For many smaller manufacturers following the bigger clients and building OEM relationships may be the safest — and sometimes most successful — entry strategy.

“The infrastructure in Querétaro is every bit as good as in Oklahoma,” says Bill Emery, CEO of Southwest United (SU), a $40 million company providing metal processing services to bigger aerospace manufacturers. In 2009, the firm made its first foray into an emerging market, forging a joint venture with Mexico-based Galnik, a supplier of aerospace plating services. The quality infrastructure was a nice surprise, but SU was drawn to Mexico by something more: thriving clusters of original equipment manufacturers (OEMs) and suppliers created by global aerospace clients coming into the country.

Mexico’s aircraft manufacturing has become one of the country’s biggest growth areas. This is partially attributed to Mexico’s proximity to the United States and Canada, which together represent 60% of the global commercial aircraft market, according to the local Aerospace Industry Association (Femia).
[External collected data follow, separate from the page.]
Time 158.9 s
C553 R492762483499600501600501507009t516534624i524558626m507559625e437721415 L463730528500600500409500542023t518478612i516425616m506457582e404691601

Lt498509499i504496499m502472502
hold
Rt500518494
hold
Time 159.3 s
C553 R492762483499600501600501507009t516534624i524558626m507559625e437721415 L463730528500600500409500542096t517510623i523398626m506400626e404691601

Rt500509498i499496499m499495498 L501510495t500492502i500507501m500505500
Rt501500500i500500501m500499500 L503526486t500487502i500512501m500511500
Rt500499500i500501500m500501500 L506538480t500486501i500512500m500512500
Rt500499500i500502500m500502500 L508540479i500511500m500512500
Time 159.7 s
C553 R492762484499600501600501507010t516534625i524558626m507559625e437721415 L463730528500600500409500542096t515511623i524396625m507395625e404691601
To date, national and foreign direct investment has totalled about $13.5 billion from over 240 companies, including Aernnova, Bombardier, Cessna, Eurocopter, Hawker Beechcraft and Messier Dowty.
Femia estimates that between 2010 and 2011, total sales in Mexico’ aerospace cluster increased by 25% to $4.5 billion. And given that the world’s commercial airline fleet is typically over 18 years old, over 20,000 planes will need replacement within the next ten years, so further opportunity beckons.

For some companies, the decision to set up a new emerging market facility was relatively straightforward. Québec-based Heroux-Devtek (HD), a $360 million manufacturer of aerospace and industrial products, made the move after prompting from some of its biggest clients. But Deshaies adds that companies need to make sure they have the order flow before making a big investment: “”If you are an SME that runs from one purchase order to another, it would be hard to justify setting up in the emerging markets. Indeed, the firm’s plans to build a facility in Querétaro came on the back of a multi-year contract with Bombardier. It is also pursuing contracts with other clients, with two deals in the pipeline.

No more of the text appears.